The red-edge region (720–750 nm) in leaf spectra is highly sensitive to chlorophyll content, and its redshift phenomenon directly reflects increased chlorophyll concentration and enhanced photosynthetic capacity. The absorption valleys in the blue–violet (∼450 nm) and red (∼680 nm) regions of the visible spectrum are closely associated with chlorophyll a/b content, characterizing light capture efficiency. As a key component of chloroplasts and proteins, nitrogen influences spectral responses through reflectance peaks around 550 nm and spectral slope features near 700 nm, thereby directly modulating nitrogen metabolism and plant growth. Soil spectra, on the other hand, indirectly reflect nitrogen and moisture availability in the root zone through organic-matter-related features and moisture absorption characteristics (e.g., ∼970 nm) across the visible and near-infrared regions. However, current studies relying solely on maize leaf spectral data for yield prediction suffer from limited model generalizability and unstable predictive accuracy [48,49,50,51]. Integrating multimodal data for collaborative prediction can effectively overcome the limitations of single-modal approaches in crop yield forecasting [52,53,54,55], thereby enhancing the capture of yield-sensitive information across diverse data modalities.
This study compares the performance differences between single-modal and multimodal data in yield prediction and finds that fused multimodal data significantly outperform single leaf spectral data in prediction accuracy. Compared to the limitations of single-modal data in comprehensively capturing effective spectral information, the combined use of multimodal data can extract different feature information from the data, fully leveraging the complementarity between features to improve model prediction accuracy [56,57,58,59,60]. As shown in Table 7, after introducing soil spectral features, the model’s prediction performance significantly improves compared to single leaf spectral data, with R2 increasing by 0.19. This result demonstrates that the synergistic effect between soil and leaves can effectively enhance yield prediction performance. Notably, the fusion of leaf spectra, soil spectra, and leaf biochemical parameters achieves an R2 value exceeding 0.95, which not only verifies the superiority of the multimodal fusion strategy but also reveals significant complementary effects among different data modalities, providing a new technical pathway for constructing high-precision maize yield prediction models.

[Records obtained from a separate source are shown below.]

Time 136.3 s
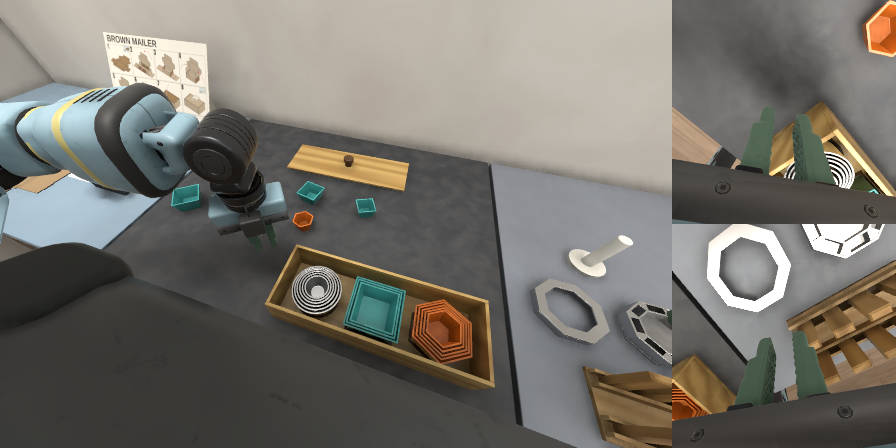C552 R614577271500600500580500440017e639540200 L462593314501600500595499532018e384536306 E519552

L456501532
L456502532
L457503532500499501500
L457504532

The high-precision prediction performance of the CA-MFFNet model is primarily attributed to feature enhancement and information complementarity achieved through multimodal data fusion. At the data input stage, a multimodal parallel network architecture is adopted to perform deep feature extraction on leaf spectral data, soil spectral data, and leaf biochemical parameters separately, effectively preserving the unique features of each modal dataset. Then, cross-attention mechanisms are introduced to achieve dynamic interaction and fusion between different modal features, fully exploring the complementary information of multimodal features. This design, compared to traditional serial or parallel feature fusion methods (such as PCA or simple CNN stacking), better aligns with the complex mechanism of multi-factor synergistic effects during maize growth and metabolism, enabling a more comprehensive description of crop growth conditions [61], and thereby significantly improving the accuracy of maize yield prediction.
Table 6 compares the impact of data from four maize growth stages on yield prediction. Further analysis reveals that using multimodal data from individual growth stages for yield prediction yields suboptimal results. This may be attributed to the rapid crop growth during early stages, making it difficult to accurately capture key factors affecting final yield formation, thereby introducing significant uncertainty to the prediction task [5,62,63,64]. As growth progresses, prediction results based on the first three stages gradually improve, consistent with findings from existing studies [38,65,66]. However, the R6 stage shows a significant decline in prediction accuracy. Field observations indicate this anomaly stems from excessive rainfall during the experimental year combined with over-irrigation, leading to root hypoxia during R6 that caused premature leaf yellowing and accelerated withering [67], thereby reducing the correlation between leaf spectral information and final yield. These results indirectly demonstrate that, under abnormal climatic conditions, environmental factors require special consideration when using spectral data for yield prediction, presenting new scientific questions for future research.
To evaluate the generalizability of the CA-MFFNet model, an independent external validation dataset comprising 320 samples was collected from experimental fields in Dalad Banner, Ordos City, Inner Mongolia. Compared to the original training region, this area experiences approximately 15% lower annual precipitation, and the maize cultivar planted was “Jingke 968”. Despite these environmental and genetic differences, the model demonstrated strong predictive performance on the external validation set without any retraining, achieving an R2 of 0.892, an RMSE of 10.47, and an RPD of 3.12. Although a slight decrease in accuracy was observed compared to the main experiment, these results indicate that the CA-MFFNet model exhibits robust generalization capability and potential for regional adaptation across diverse ecological conditions and crop varieties.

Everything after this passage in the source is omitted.